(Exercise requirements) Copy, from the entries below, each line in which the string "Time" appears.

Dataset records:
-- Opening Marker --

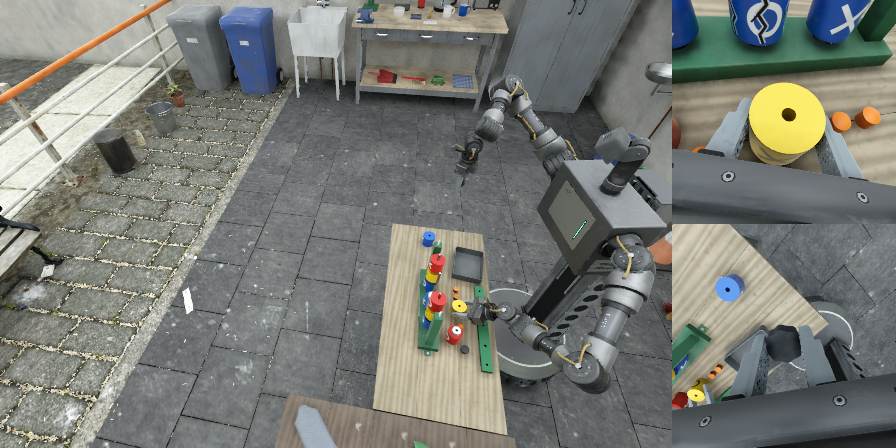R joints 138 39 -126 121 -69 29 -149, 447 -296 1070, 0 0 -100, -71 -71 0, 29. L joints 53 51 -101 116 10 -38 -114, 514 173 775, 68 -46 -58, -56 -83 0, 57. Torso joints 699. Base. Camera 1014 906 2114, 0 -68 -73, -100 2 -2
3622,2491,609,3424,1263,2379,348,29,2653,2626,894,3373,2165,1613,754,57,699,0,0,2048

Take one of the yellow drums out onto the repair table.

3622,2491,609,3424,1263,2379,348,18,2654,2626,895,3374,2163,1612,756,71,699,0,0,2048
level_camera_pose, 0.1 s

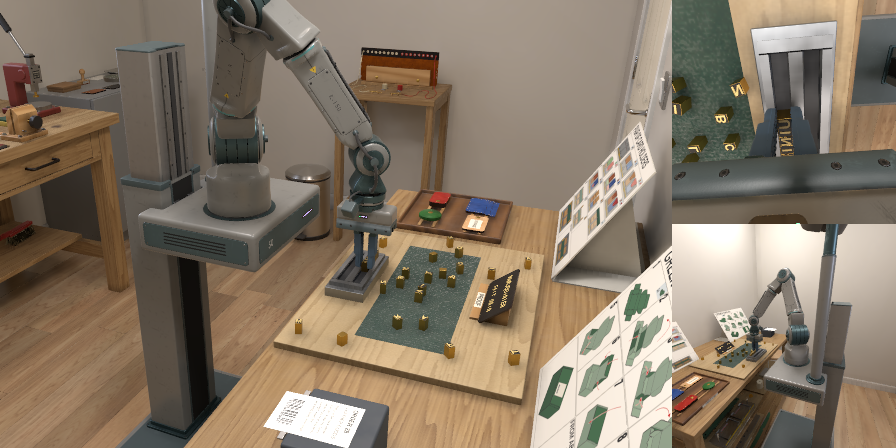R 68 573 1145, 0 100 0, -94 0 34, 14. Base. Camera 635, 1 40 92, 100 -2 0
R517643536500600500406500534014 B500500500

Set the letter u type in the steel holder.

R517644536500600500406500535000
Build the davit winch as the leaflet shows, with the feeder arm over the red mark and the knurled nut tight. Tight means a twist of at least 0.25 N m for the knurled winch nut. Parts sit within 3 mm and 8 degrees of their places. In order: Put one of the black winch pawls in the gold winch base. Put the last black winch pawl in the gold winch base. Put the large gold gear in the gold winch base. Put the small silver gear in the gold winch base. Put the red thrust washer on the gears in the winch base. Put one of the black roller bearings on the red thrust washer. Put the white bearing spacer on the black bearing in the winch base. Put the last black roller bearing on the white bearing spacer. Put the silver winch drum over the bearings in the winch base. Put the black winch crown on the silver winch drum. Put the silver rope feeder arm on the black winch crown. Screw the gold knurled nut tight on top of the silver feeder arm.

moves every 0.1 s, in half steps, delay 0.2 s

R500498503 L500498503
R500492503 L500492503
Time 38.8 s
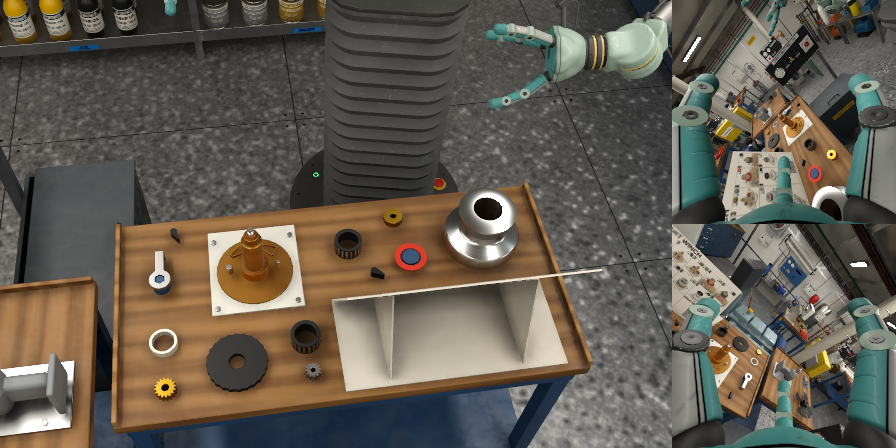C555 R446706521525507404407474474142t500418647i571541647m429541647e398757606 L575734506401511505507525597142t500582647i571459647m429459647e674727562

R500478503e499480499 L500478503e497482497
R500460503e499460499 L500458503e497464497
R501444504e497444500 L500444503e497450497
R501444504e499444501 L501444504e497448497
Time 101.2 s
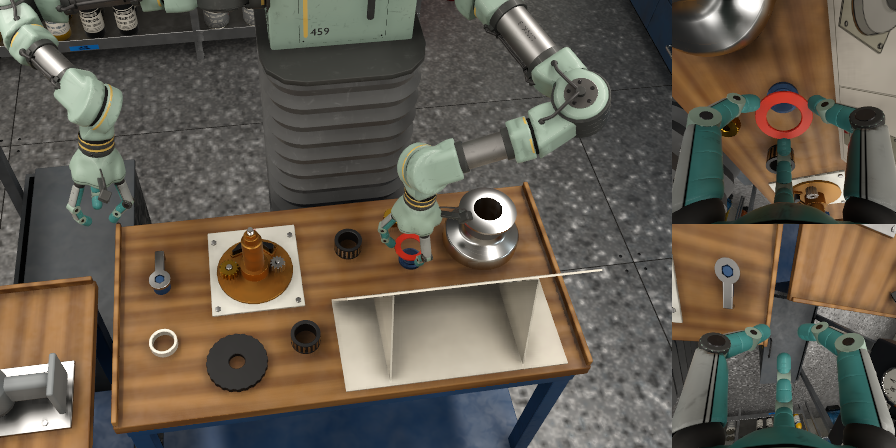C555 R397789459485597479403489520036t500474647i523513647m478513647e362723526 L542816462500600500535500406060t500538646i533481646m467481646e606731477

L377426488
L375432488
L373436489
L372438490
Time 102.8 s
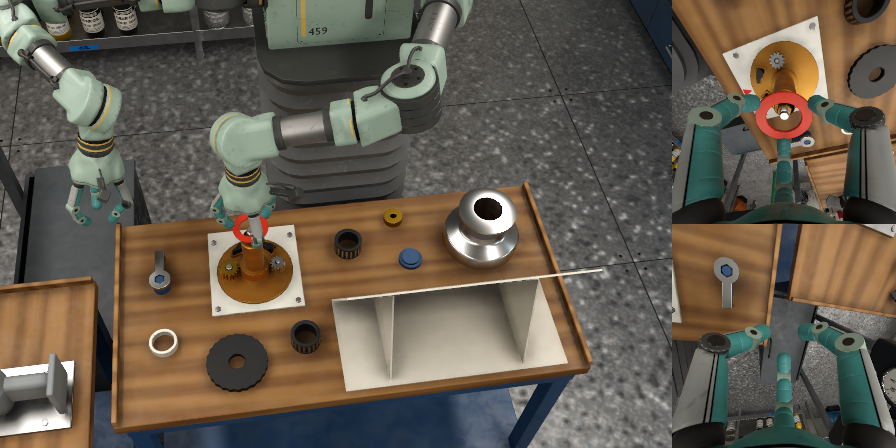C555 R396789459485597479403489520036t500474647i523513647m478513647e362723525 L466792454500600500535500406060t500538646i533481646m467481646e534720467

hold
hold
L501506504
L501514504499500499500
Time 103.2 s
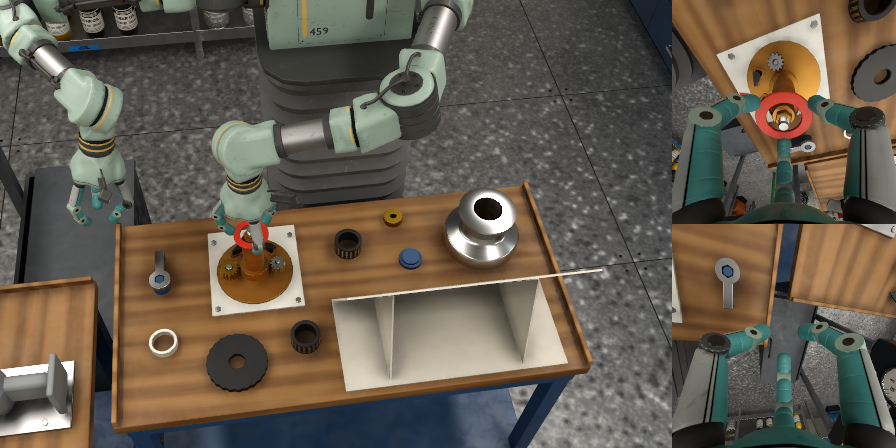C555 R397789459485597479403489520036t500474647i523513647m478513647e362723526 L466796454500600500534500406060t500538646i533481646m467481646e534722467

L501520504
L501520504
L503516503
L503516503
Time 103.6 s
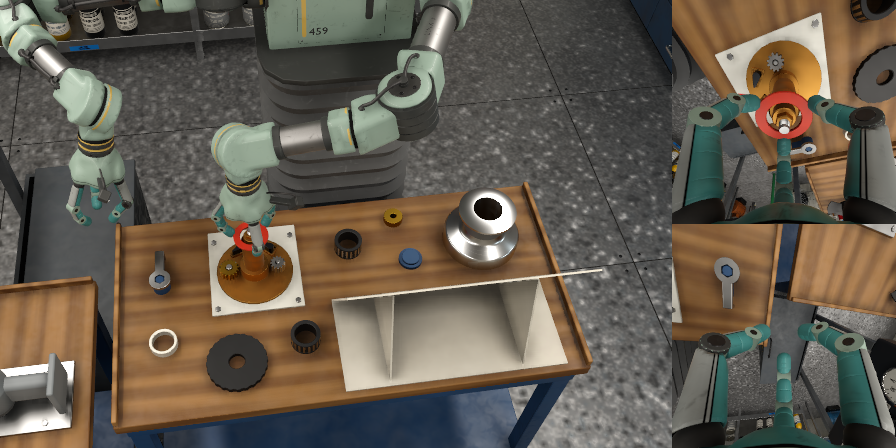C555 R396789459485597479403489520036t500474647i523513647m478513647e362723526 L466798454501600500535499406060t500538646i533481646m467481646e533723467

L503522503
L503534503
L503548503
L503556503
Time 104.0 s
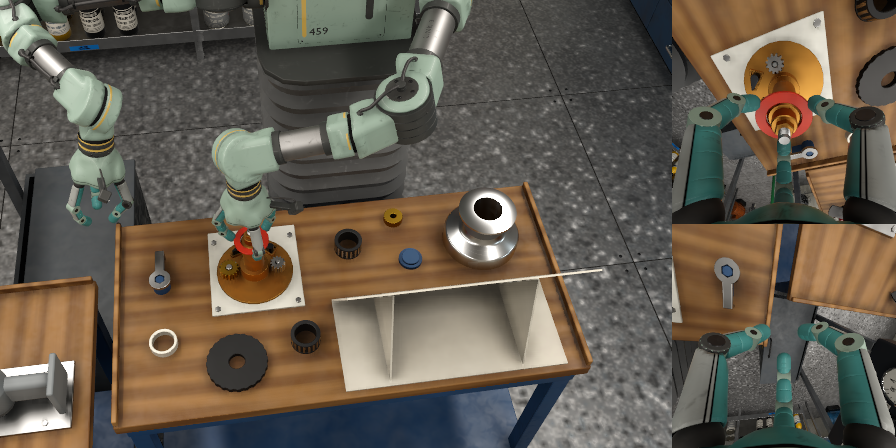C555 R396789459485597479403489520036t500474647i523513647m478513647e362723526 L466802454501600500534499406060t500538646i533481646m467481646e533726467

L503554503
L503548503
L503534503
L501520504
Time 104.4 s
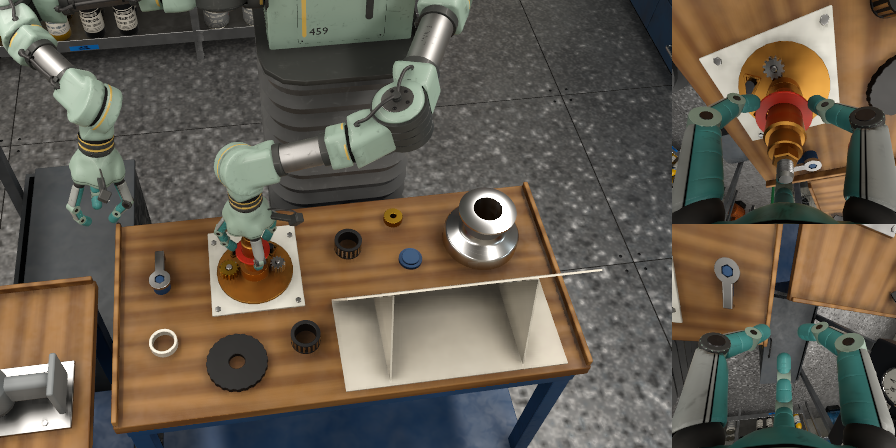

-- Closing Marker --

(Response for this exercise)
Time 38.8 s
Time 101.2 s
Time 102.8 s
Time 103.2 s
Time 103.6 s
Time 104.0 s
Time 104.4 s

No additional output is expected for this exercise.